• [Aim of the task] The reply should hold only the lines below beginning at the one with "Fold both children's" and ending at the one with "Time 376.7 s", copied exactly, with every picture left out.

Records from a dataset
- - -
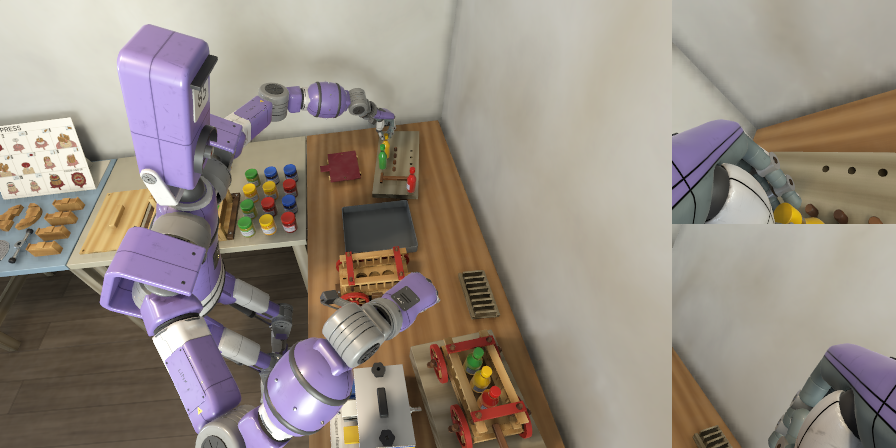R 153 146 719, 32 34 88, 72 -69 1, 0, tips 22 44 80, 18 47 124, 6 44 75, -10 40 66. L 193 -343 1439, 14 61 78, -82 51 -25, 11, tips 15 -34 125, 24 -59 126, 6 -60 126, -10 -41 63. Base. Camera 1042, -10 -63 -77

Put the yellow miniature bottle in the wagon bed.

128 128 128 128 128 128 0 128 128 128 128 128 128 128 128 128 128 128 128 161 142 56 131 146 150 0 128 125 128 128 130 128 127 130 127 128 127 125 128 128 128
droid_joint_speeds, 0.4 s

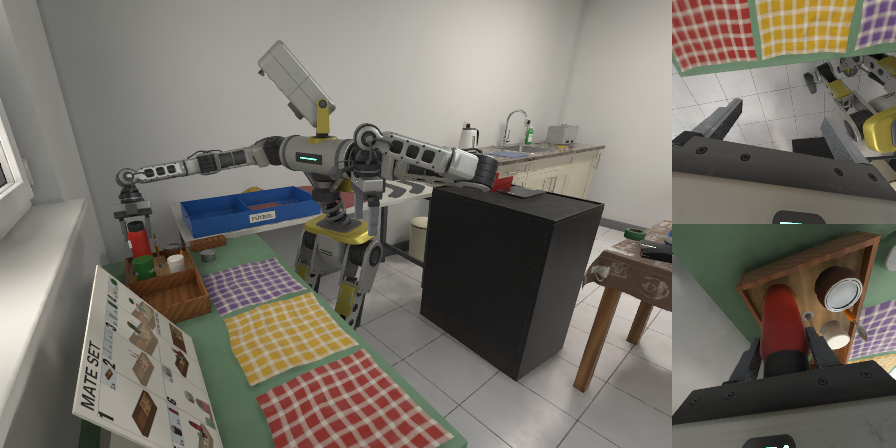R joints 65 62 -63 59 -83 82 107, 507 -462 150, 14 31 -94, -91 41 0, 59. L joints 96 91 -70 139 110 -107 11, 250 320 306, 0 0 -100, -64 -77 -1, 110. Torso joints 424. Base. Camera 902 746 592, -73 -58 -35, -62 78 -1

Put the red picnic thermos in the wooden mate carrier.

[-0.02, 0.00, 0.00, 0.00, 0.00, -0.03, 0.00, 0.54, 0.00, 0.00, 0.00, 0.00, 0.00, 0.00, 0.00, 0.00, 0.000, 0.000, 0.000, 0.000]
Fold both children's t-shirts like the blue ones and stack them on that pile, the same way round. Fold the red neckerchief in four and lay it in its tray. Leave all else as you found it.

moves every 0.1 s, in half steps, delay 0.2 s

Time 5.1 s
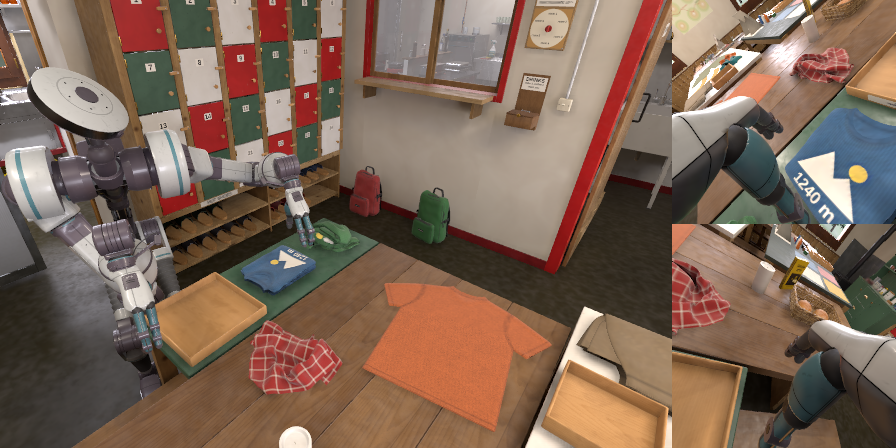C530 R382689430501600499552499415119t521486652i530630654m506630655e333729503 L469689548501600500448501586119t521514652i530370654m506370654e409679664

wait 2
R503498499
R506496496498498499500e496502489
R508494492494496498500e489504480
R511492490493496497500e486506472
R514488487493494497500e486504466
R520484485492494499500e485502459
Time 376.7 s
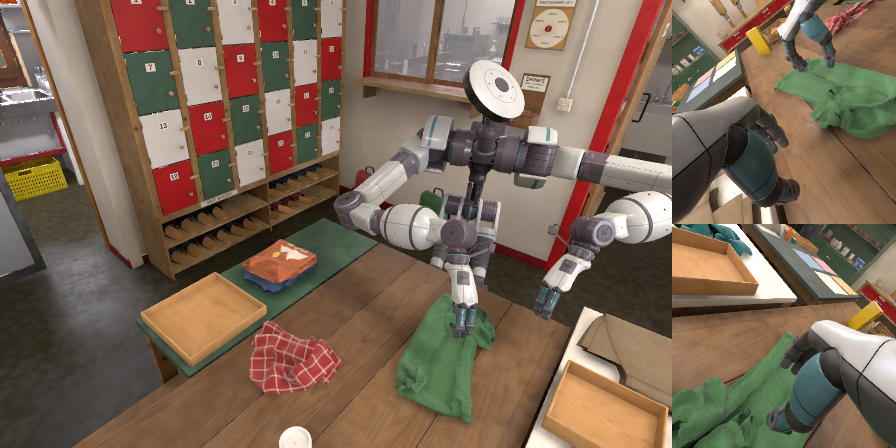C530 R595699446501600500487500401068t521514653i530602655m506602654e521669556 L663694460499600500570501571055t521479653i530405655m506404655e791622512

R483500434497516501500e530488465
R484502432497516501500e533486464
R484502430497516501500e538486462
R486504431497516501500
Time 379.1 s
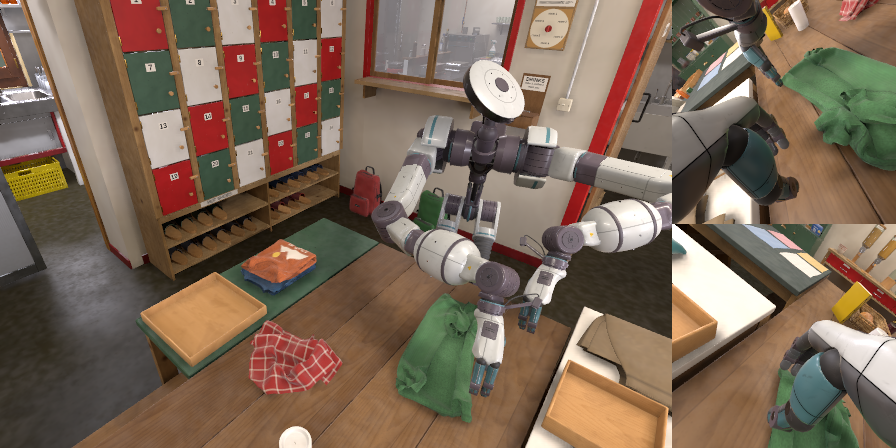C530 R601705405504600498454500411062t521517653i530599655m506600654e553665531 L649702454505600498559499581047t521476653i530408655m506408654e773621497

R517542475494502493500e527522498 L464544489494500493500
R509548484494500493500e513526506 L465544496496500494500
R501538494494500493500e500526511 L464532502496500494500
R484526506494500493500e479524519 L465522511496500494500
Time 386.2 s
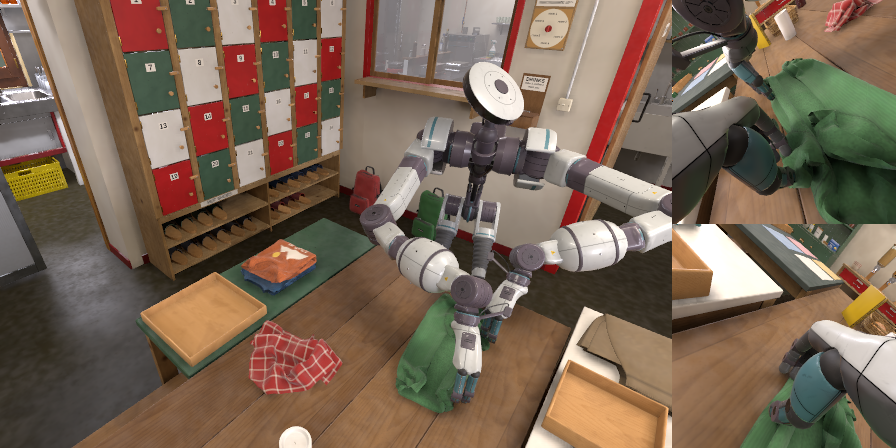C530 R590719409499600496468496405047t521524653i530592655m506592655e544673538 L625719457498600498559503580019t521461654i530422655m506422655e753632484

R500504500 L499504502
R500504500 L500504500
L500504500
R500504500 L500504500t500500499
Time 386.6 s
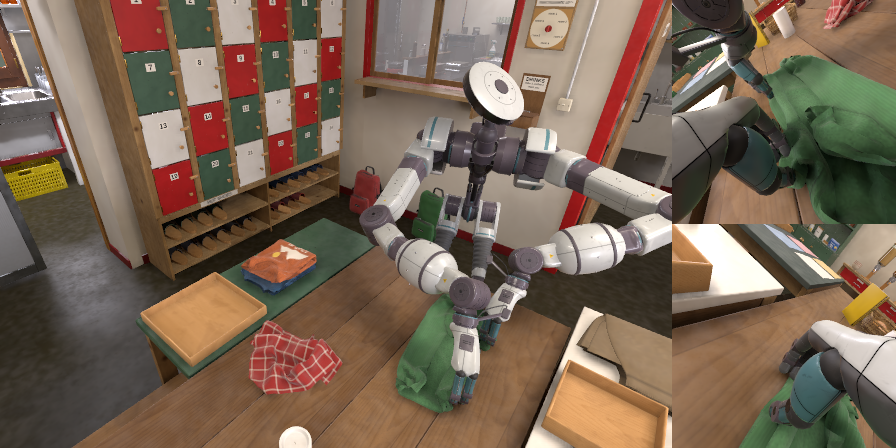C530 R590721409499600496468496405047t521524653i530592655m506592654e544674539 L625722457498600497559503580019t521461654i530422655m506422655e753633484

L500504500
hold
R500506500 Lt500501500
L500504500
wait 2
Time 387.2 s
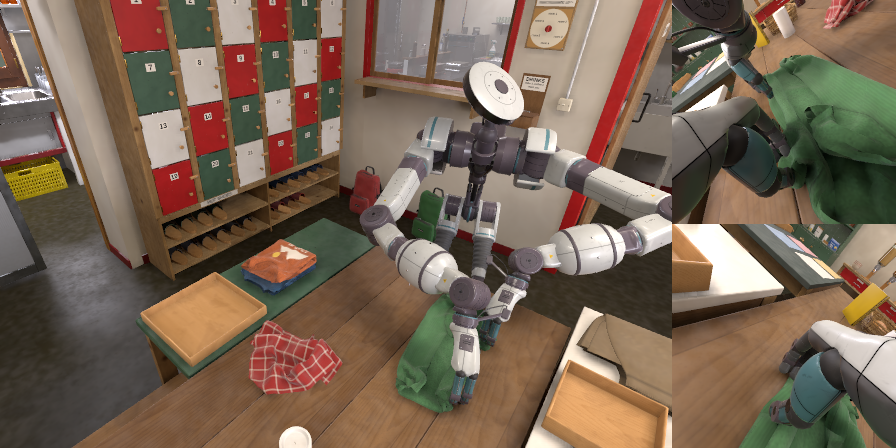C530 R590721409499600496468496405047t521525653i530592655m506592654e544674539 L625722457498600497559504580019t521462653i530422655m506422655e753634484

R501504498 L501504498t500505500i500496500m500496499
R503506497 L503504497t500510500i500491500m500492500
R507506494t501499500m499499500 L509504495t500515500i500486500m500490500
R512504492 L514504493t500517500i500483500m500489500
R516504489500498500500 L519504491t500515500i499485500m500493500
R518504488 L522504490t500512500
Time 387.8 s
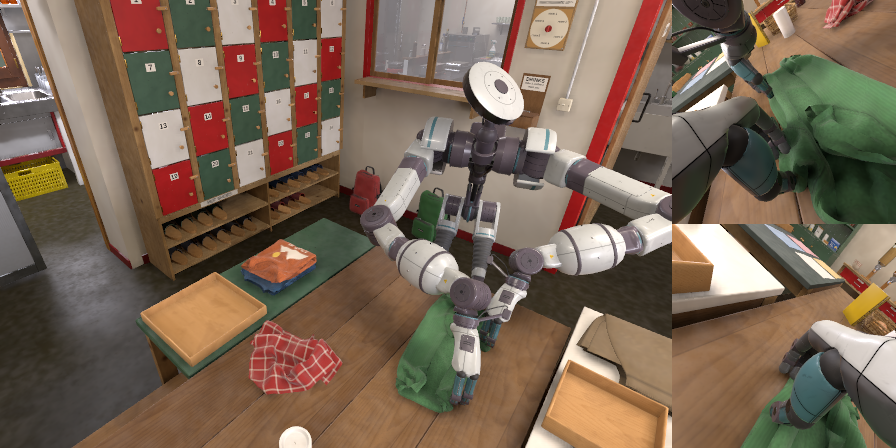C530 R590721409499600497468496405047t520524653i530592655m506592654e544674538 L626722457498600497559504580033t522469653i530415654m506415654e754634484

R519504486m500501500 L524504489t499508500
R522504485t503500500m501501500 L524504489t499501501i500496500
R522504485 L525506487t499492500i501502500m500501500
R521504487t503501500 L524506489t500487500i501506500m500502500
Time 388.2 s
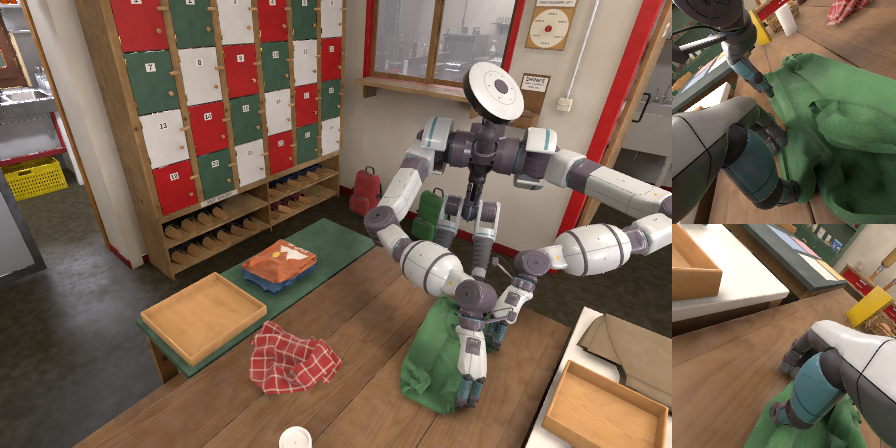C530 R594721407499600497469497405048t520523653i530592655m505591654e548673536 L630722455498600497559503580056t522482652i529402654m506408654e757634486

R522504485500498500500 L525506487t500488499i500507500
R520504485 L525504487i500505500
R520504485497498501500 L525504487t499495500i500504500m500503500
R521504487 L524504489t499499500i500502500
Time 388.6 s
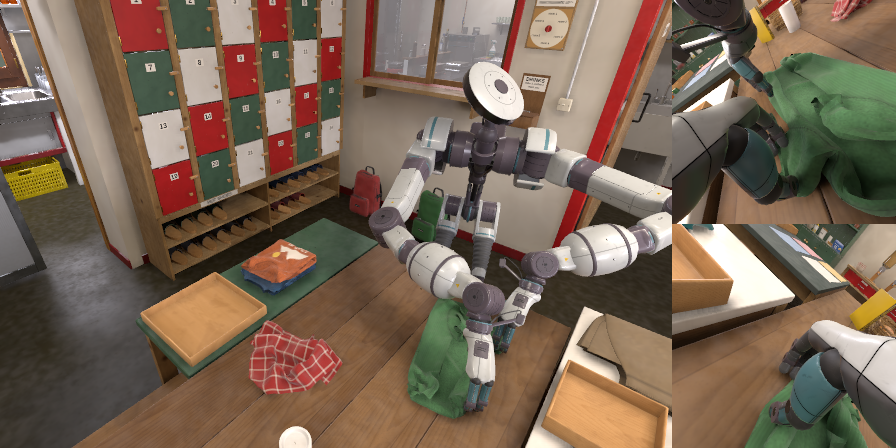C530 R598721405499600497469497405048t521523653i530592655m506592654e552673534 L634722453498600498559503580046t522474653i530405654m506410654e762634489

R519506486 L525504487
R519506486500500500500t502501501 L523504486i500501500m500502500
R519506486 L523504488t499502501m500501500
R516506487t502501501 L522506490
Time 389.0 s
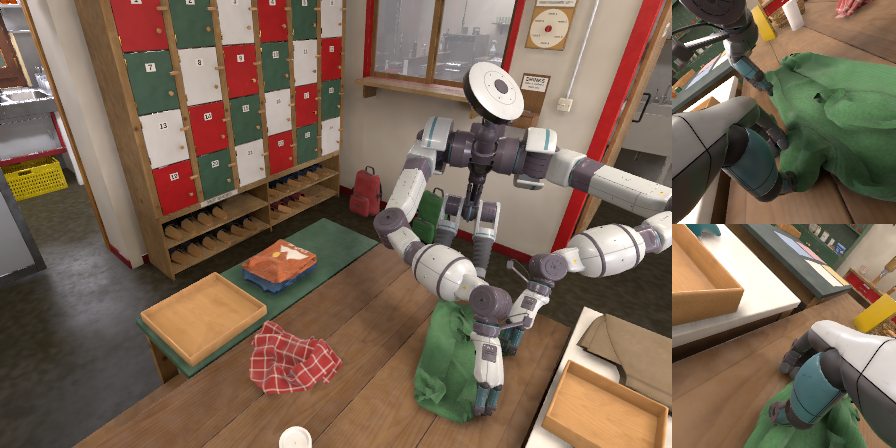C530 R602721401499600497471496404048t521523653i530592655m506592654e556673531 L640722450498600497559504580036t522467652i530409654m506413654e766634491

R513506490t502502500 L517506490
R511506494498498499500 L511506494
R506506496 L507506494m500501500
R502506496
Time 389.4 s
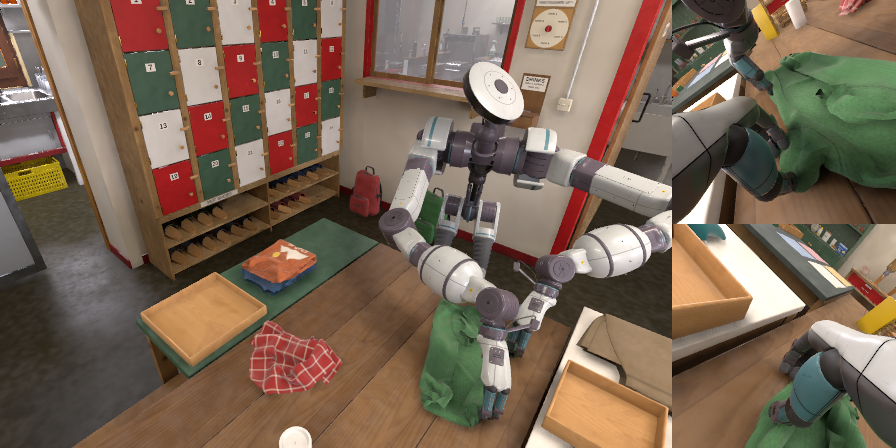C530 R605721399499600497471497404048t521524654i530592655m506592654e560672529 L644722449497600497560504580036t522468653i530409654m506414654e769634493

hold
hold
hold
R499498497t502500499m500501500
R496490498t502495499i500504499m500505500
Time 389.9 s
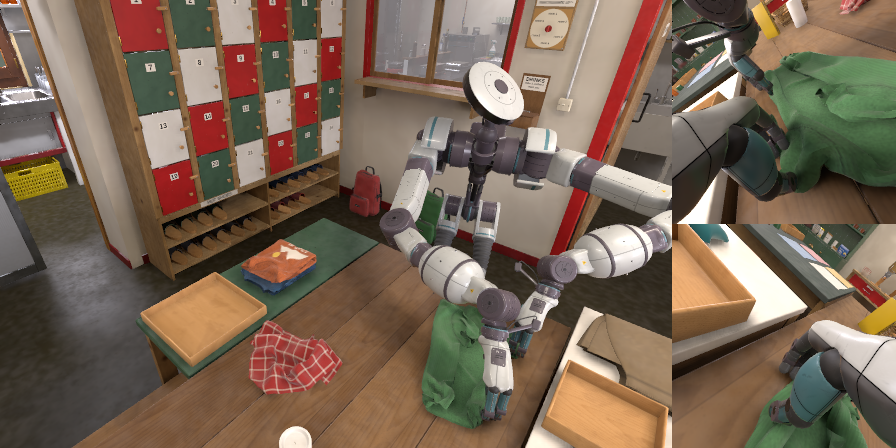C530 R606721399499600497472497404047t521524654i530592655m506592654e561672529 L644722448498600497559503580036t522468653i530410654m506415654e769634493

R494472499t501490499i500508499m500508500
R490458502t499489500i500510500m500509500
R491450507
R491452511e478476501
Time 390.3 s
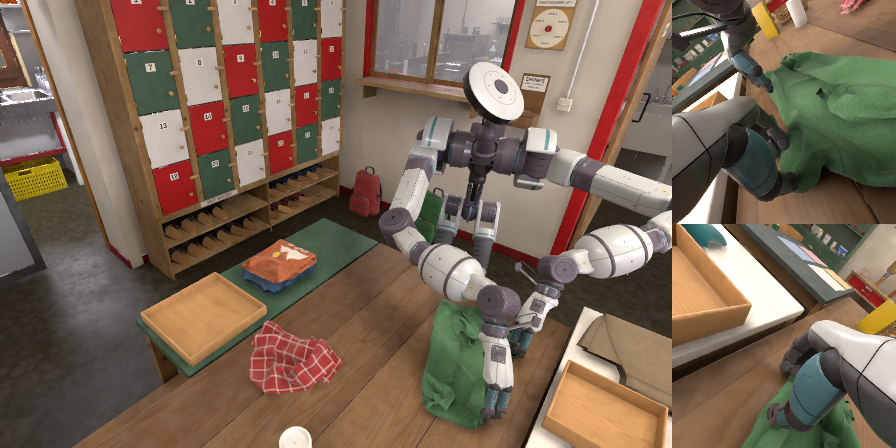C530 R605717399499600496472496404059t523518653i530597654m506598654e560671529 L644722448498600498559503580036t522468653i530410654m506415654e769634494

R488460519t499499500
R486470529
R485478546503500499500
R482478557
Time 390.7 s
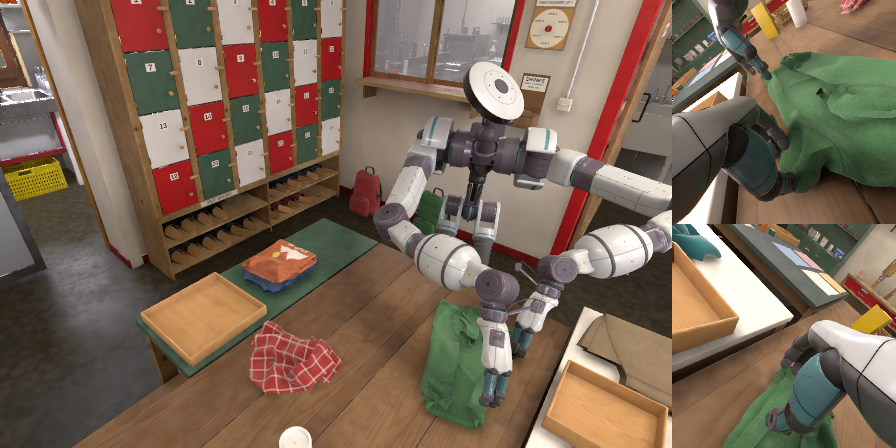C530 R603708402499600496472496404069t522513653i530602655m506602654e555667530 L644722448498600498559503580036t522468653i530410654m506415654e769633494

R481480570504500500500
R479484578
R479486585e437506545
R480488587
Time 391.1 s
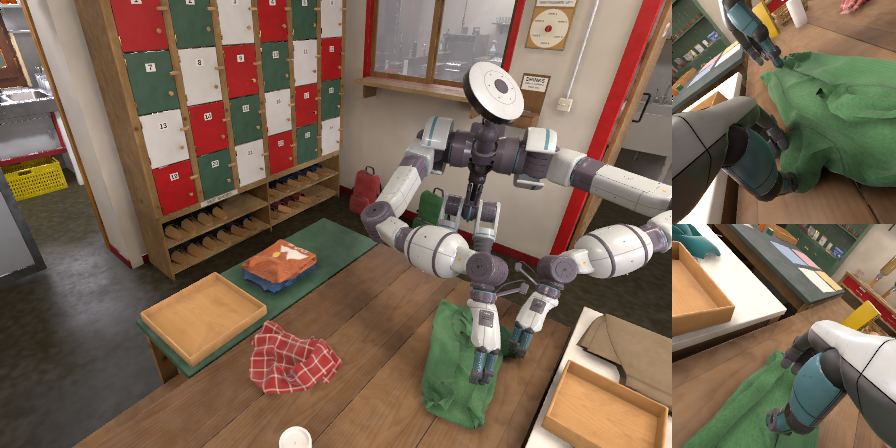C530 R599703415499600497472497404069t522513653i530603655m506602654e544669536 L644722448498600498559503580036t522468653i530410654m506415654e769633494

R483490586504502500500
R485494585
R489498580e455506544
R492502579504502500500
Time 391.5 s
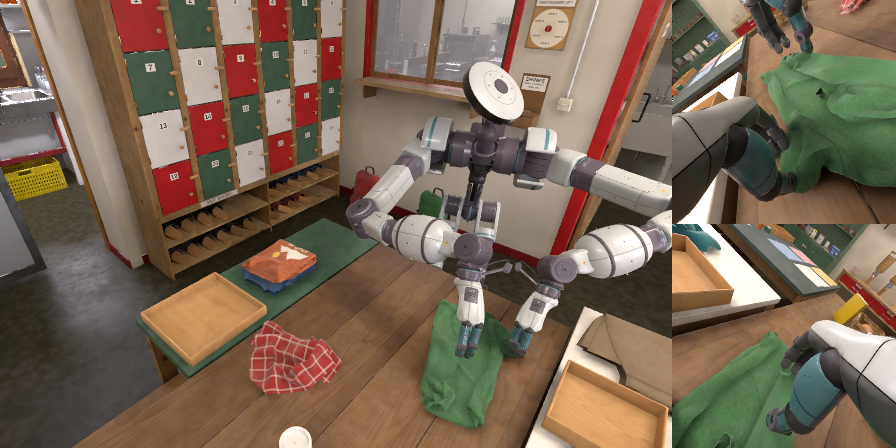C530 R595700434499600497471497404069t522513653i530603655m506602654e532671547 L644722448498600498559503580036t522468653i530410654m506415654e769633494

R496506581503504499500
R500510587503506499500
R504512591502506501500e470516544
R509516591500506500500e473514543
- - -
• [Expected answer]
Fold both children's t-shirts like the blue ones and stack them on that pile, the same way round. Fold the red neckerchief in four and lay it in its tray. Leave all else as you found it.

moves every 0.1 s, in half steps, delay 0.2 s

Time 5.1 s
C530 R382689430501600499552499415119t521486652i530630654m506630655e333729503 L469689548501600500448501586119t521514652i530370654m506370654e409679664

wait 2
R503498499
R506496496498498499500e496502489
R508494492494496498500e489504480
R511492490493496497500e486506472
R514488487493494497500e486504466
R520484485492494499500e485502459
Time 376.7 s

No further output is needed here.